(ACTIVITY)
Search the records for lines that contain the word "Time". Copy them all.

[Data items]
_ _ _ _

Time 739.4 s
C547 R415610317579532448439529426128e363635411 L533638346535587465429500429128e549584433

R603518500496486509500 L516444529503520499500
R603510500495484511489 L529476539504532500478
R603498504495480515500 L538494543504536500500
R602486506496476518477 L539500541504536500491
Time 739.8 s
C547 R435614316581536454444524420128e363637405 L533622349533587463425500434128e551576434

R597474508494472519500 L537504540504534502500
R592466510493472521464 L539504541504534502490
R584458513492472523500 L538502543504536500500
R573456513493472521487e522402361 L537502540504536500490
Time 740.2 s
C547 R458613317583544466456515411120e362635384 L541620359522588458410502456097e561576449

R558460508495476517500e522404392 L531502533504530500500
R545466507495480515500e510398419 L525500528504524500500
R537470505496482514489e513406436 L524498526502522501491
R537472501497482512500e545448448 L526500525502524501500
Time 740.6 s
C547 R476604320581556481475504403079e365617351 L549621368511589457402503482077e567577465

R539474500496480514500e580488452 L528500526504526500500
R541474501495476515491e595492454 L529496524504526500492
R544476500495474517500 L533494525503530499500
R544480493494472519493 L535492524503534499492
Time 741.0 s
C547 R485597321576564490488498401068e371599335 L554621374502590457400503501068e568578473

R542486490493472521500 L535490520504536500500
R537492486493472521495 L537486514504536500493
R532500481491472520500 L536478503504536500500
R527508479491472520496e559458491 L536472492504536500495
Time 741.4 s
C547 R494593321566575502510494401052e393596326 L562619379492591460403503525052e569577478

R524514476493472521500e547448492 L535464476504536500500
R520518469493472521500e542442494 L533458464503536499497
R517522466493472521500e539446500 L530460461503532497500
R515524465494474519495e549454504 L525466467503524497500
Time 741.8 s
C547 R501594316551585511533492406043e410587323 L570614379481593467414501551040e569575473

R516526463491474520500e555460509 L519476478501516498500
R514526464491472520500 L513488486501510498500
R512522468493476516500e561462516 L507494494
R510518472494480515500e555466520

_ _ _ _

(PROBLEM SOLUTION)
Time 739.4 s
Time 739.8 s
Time 740.2 s
Time 740.6 s
Time 741.0 s
Time 741.4 s
Time 741.8 s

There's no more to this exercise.